Rod spoke of the wonderful cocoon of support that surrounded him after the accident and his return after many weeks of rehabilitation.  He was accepted back into his circle of friends.  If anything it was expanded as people came out to join in the project of helping him.

As time went by and others moved on with their lives, the reality of what was lost sunk in as he attempted to make a new life for himself, forced to take a different path from the one he was on before the accident.  At that point a bout of depression set in.  It was some straight truth from his Mother that broke through to the heart of his will to live life to the fullest refusing to be defeated by his uncooperative limbs.

What struck me as I listened to him was that the key to his choosing life was a simple acceptance of himself just as he was.  That acceptance freed him to grow and challenge the limitations.

He shared that often his speaking engagements are with Children and Youth.  Having worked with Youth for almost half of my ministry, I remember just how those I served struggled to find self-acceptance.  Many were terrified of not being accepted by others to whom they gave the power to determine their value.  Most sought to discover exactly what to say and do, what to wear, how to wear their hair, with whom to be seen, so that they would not become the object of derision, or worse yet, simply a cipher.
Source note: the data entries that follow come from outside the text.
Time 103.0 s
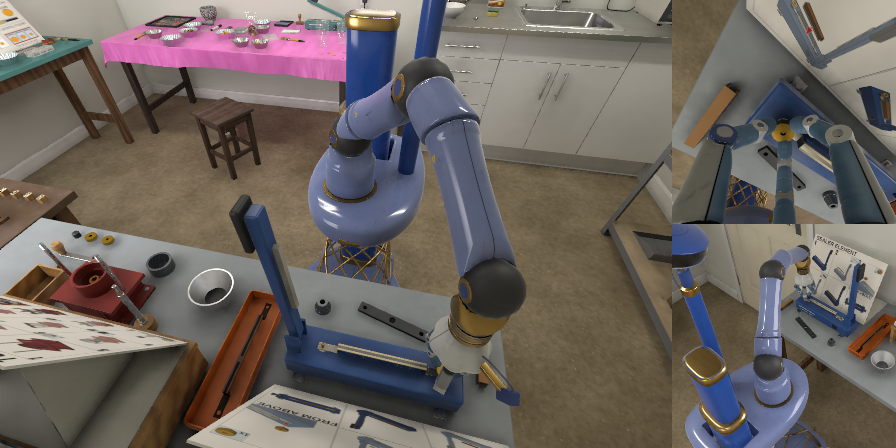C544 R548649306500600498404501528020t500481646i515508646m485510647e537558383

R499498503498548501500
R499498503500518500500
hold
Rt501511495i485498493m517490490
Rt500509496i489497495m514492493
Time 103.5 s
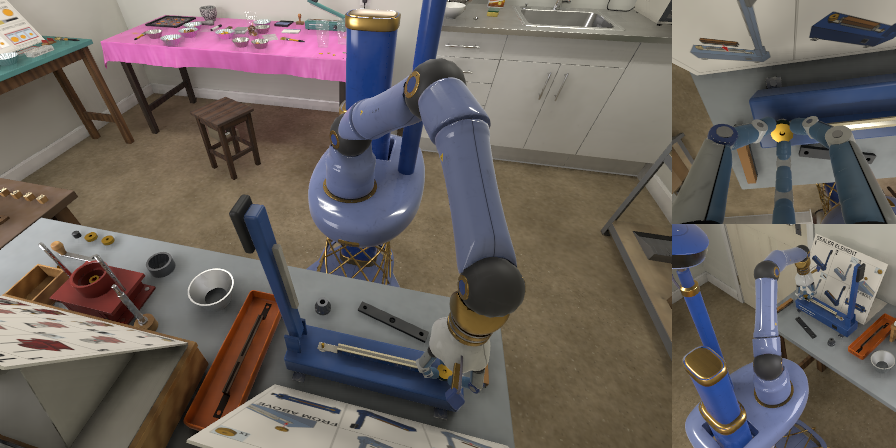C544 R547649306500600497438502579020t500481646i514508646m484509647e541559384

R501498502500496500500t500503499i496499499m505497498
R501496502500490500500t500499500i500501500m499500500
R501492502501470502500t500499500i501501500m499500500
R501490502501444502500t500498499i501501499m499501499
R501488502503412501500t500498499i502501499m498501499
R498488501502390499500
Rod’s message of finding self-acceptance in the body of a Quadriplegic seems to me to have potential for freeing those who see themselves as unacceptable for any reason.

Mary Ann has had to find a way to accept her value having lost many of the abilities that had provided a sense of worth.  In her case, the Parkinson’s provided the challenge to her self-acceptance.  She seems to have done remarkably well at moving through her days with a certain confidence about who she is.

When I retired, I began a journey toward a new understanding of myself that did not revolve around my profession.  The journey toward self-acceptance is not over.

Each of us as we move from one time to another in our lives, leave behind certain abilities, relationships, untraveled paths.  We all need to find the way to some level of self-acceptance to be free to live.

The courage of a Quadriplegic informs all of us as uncooperative limbs cease to define his worth and value.  He is what he is.  Knowing that, he has become more than he could have imagined.